The EU is set to overtake the US in a few unfortunate categories:


  • 7 Comments

    • plasma

      I think it’s misleading to write that the “rate of case growth continues to accelerate”. That’s a statement about the third derivative of the number of cases: case growth is the first derivative, rate of case growth is the second, and case growth accelerating means that the third derivative is positive. It’s a statement about the change of the rate of case growth.

      I went through the trouble of graphing the change of the rate of case growth for the last one month of OWiD data. The graph looks like this: https://imgur.com/a/0E86N7W

      You can clearly see that case growth is not accelerating. 

      I also graphed the change in case growth for the sam period: https://imgur.com/a/89J7bN2

      You can see that case growth was accelerating for some time, but hasn’t for about a week now.
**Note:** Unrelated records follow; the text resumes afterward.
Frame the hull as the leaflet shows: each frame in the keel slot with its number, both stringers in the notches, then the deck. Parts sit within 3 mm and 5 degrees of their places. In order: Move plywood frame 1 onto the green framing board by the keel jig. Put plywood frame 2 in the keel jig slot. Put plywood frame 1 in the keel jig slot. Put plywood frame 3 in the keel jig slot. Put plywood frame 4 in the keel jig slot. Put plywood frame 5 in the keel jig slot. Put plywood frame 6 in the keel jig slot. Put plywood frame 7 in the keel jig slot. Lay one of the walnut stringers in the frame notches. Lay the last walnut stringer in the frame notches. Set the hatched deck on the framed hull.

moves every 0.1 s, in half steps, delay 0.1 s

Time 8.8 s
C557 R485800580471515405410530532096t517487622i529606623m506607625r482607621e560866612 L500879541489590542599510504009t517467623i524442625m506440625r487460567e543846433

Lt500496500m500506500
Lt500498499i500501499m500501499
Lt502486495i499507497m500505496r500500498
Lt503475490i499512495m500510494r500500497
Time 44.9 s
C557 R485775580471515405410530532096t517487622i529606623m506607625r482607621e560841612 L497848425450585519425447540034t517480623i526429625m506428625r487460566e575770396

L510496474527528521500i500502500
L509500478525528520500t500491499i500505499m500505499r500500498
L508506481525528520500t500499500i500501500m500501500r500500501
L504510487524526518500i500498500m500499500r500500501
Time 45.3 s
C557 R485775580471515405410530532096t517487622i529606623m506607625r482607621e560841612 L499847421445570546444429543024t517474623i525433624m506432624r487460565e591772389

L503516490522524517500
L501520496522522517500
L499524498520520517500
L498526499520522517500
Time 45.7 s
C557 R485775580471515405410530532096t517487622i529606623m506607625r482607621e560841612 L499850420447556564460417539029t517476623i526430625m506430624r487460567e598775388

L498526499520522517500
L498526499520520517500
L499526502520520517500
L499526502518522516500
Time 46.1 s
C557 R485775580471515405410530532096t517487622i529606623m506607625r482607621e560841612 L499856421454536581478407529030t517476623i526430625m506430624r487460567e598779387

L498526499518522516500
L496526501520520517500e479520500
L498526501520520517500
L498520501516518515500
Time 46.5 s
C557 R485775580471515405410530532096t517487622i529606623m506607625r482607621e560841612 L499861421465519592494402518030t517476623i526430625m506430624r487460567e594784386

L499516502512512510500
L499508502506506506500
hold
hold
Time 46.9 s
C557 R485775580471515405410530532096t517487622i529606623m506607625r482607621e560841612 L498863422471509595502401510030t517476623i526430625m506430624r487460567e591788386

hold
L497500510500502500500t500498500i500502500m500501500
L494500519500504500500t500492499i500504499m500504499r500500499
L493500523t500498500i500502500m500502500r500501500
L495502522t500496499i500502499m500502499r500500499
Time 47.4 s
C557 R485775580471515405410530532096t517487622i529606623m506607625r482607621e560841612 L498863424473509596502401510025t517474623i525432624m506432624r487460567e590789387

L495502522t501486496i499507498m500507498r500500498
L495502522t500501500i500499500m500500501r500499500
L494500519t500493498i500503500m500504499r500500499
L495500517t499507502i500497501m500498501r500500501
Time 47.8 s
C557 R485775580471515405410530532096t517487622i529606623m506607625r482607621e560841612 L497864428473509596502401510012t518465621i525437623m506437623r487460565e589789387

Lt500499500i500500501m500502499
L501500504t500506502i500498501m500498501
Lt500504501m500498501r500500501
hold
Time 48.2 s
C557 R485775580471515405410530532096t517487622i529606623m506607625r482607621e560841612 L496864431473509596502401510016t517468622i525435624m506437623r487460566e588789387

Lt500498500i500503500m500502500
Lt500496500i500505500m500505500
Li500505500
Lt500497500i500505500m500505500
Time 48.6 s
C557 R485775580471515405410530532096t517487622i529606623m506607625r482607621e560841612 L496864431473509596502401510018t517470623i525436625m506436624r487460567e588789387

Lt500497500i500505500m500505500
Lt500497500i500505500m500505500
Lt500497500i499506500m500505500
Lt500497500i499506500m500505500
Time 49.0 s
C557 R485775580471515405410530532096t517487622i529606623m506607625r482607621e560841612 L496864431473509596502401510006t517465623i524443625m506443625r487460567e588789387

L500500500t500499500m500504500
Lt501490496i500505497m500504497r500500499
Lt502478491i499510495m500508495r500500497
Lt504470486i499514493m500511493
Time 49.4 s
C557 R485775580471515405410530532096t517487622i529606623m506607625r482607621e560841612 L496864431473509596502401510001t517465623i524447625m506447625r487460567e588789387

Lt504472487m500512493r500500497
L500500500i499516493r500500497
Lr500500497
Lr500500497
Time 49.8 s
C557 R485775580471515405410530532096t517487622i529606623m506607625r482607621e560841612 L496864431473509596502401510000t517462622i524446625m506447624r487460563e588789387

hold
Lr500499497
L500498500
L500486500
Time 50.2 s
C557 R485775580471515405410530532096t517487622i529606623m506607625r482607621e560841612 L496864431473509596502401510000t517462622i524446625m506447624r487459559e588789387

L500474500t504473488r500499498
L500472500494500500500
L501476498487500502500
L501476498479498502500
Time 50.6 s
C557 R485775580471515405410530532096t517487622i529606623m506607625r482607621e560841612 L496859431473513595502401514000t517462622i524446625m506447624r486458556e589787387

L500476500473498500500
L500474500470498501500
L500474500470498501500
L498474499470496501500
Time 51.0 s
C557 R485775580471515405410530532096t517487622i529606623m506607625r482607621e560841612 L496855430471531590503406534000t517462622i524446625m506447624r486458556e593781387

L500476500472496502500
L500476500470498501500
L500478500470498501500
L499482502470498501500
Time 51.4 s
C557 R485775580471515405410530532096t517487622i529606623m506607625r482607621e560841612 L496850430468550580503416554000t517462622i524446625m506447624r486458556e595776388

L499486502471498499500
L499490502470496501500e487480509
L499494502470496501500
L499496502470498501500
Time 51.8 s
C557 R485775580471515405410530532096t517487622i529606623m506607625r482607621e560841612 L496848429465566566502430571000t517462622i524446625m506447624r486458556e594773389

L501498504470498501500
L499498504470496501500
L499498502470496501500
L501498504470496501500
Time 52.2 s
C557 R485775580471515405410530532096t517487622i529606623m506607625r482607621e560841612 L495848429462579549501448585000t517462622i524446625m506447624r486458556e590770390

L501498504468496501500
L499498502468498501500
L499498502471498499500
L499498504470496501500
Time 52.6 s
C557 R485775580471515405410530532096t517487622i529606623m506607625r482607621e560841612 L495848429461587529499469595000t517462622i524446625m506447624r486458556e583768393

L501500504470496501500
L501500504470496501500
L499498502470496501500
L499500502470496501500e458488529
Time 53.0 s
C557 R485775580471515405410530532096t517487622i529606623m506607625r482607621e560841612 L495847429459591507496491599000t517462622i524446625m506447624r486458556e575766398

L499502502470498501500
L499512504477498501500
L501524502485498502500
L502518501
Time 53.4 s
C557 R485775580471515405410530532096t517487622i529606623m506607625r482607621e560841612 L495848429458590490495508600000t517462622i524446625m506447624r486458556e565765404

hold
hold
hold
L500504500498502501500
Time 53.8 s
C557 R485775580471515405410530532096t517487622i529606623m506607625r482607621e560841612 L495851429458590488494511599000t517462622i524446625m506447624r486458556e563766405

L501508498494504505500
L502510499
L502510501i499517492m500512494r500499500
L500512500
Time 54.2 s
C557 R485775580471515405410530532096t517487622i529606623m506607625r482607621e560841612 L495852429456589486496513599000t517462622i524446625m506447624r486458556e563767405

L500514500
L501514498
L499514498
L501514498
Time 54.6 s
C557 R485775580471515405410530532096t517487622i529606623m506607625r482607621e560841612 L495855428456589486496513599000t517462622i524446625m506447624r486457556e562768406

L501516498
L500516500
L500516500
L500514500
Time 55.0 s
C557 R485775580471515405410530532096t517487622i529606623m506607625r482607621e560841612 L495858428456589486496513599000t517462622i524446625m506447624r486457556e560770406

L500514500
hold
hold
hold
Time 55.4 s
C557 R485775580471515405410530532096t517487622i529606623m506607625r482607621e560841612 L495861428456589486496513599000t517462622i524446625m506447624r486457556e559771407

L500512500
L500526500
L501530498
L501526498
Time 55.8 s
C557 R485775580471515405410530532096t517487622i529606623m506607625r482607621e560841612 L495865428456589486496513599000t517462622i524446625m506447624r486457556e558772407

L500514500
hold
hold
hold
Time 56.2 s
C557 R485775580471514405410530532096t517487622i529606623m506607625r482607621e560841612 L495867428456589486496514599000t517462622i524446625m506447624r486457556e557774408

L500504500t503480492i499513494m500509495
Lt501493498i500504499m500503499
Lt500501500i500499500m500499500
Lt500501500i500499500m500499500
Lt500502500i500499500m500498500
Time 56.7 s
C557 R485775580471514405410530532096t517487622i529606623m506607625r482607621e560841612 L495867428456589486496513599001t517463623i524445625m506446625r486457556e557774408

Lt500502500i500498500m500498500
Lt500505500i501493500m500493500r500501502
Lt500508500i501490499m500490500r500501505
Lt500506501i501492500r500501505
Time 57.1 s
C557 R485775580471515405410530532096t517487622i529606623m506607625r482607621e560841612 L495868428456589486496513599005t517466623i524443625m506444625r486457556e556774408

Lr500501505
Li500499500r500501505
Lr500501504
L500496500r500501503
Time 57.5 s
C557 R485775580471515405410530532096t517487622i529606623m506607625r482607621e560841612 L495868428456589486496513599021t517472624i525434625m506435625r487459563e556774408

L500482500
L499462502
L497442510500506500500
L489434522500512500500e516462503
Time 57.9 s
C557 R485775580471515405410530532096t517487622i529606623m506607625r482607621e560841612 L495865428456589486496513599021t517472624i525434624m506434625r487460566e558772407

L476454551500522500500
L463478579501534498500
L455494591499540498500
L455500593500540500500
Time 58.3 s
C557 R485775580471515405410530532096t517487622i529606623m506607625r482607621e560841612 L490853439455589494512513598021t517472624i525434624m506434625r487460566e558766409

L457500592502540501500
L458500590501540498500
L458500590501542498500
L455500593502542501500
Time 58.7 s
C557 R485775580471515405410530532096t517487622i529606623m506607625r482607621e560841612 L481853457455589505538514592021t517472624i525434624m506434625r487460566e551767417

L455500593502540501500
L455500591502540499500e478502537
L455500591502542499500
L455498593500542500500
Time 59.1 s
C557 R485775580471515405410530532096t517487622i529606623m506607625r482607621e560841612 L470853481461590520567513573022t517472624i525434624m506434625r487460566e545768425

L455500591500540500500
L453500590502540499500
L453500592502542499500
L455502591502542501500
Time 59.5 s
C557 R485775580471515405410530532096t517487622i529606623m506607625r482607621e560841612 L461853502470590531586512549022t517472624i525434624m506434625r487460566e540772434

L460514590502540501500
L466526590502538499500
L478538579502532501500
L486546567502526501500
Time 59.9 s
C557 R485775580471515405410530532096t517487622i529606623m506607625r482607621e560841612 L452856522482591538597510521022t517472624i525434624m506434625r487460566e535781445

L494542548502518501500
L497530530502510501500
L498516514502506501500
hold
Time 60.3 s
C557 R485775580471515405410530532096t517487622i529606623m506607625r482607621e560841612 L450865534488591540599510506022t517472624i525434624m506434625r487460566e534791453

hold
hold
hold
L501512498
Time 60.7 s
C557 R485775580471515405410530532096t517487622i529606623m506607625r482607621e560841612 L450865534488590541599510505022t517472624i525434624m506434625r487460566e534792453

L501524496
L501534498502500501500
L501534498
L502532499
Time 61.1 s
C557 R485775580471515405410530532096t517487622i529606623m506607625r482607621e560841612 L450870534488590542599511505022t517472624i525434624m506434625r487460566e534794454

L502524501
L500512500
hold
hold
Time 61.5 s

      Finally, case growth itself can be seen in the OWiD data explorer (note this graph is cumulative new cases per week rather than per day): https://ourworldindata.org/coronavirus-data-explorer?zoomToSelection=true&time=2020-08-15..latest&country=~OWID_WRL&region=World&casesMetric=true&interval=weekly&perCapita=true&smoothing=0&pickerMetric=location&pickerSort=asc

      This really is rising, so the most we can say is that cases are accelerating. But case growth or the rate of case growth doesn’t have a clear recent trend.

      Thanks for these news roundups!

      0 |
      • Stephanie ArnoldContributor plasma

        I tend to tally case growth for the preceding week. There has been acceleration. Sometimes it holds steady for a long while, growing linearly, sometimes it picks up on a curve. It’s picking up right now. Case growth by millions for preceding weeks (a few weeks are omitted as I didn’t tally them that day):

        2.4 (now)
        2.3
        2.3
        2
        1.9
        1.8
        1.8
        1.8
        1.8
        1.8
        1.8
        1.7
        1.5 (July)

        5 |
      • plasma plasma

        Sure, but that’s not an acceleration in the rate of case growth, that’s an acceleration in case growth. The rate of case growth is pretty consistently 0 or 0.1 from week to week (except for the week that went from 2 to 2.3).

        An acceleration in the rate of case growth would be like an acceleration in the rate of speed, meaning that more speed is gained per unit time than before.

        0 |
    • Hardened

      Wow, that’s disappointing to see Europe regressing.  I wonder what the main reasons are for that?

      3 |
      • Stephanie ArnoldContributor Hardened

        We’re seeing a similar rise in the States. Anecdotally, I think it’s fatigue. People want some normalcy and are becoming complacent. 

        4 |
    • woodrow

      Here in Georgia we are in a trough.  I would blame it on mismanaged stats, except my son works at the major charity hospital in Atlanta and they show a trough on internal stats, as well.  Cooler weather in Georgia means we are spending more time outside, so that may account for our trough.  Our peak was in July, when hideous temps drove everyone inside. 

      3 |
      • Stephanie ArnoldContributor woodrow

        Same in my metro area. Hospitalizations and deaths have decreased dramatically in the Los Angeles metro area. I don’t feel that hopeful, though, because I know the trend can reverse.